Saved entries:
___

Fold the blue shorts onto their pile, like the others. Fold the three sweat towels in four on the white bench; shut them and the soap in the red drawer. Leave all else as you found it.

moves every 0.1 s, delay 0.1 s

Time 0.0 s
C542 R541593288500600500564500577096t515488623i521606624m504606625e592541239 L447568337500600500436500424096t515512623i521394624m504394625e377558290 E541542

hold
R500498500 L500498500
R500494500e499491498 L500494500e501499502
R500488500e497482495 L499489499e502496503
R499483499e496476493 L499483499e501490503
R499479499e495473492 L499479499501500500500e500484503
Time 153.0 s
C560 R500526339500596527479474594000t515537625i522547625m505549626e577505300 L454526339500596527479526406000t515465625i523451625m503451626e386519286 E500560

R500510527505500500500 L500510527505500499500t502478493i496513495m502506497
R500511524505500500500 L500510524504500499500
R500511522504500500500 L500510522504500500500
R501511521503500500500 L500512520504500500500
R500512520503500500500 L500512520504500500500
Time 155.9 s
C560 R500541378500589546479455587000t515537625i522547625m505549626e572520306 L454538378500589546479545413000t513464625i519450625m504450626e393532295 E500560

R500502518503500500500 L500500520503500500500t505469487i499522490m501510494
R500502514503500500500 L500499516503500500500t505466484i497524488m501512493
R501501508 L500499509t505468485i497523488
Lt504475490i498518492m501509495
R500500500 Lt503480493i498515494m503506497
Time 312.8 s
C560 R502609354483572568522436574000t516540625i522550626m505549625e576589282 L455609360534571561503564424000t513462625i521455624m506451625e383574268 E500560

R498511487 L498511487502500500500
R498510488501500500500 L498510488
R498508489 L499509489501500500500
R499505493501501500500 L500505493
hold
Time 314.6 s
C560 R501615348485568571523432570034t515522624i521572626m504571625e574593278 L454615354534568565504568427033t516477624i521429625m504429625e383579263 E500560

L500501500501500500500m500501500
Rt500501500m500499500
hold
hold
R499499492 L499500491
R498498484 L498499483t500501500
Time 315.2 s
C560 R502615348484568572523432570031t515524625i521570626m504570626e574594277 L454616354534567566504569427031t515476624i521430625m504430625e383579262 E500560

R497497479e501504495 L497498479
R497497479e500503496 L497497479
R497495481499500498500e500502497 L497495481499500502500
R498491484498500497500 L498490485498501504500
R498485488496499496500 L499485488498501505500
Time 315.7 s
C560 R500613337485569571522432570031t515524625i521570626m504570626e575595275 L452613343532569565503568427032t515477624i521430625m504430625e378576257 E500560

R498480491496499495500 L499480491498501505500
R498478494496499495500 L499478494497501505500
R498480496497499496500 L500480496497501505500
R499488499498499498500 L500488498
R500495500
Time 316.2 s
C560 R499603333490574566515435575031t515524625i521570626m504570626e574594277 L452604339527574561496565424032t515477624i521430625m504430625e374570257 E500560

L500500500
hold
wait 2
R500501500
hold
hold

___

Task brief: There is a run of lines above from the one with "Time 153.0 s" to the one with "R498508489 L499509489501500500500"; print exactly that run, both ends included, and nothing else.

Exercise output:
Time 153.0 s
C560 R500526339500596527479474594000t515537625i522547625m505549626e577505300 L454526339500596527479526406000t515465625i523451625m503451626e386519286 E500560

R500510527505500500500 L500510527505500499500t502478493i496513495m502506497
R500511524505500500500 L500510524504500499500
R500511522504500500500 L500510522504500500500
R501511521503500500500 L500512520504500500500
R500512520503500500500 L500512520504500500500
Time 155.9 s
C560 R500541378500589546479455587000t515537625i522547625m505549626e572520306 L454538378500589546479545413000t513464625i519450625m504450626e393532295 E500560

R500502518503500500500 L500500520503500500500t505469487i499522490m501510494
R500502514503500500500 L500499516503500500500t505466484i497524488m501512493
R501501508 L500499509t505468485i497523488
Lt504475490i498518492m501509495
R500500500 Lt503480493i498515494m503506497
Time 312.8 s
C560 R502609354483572568522436574000t516540625i522550626m505549625e576589282 L455609360534571561503564424000t513462625i521455624m506451625e383574268 E500560

R498511487 L498511487502500500500
R498510488501500500500 L498510488
R498508489 L499509489501500500500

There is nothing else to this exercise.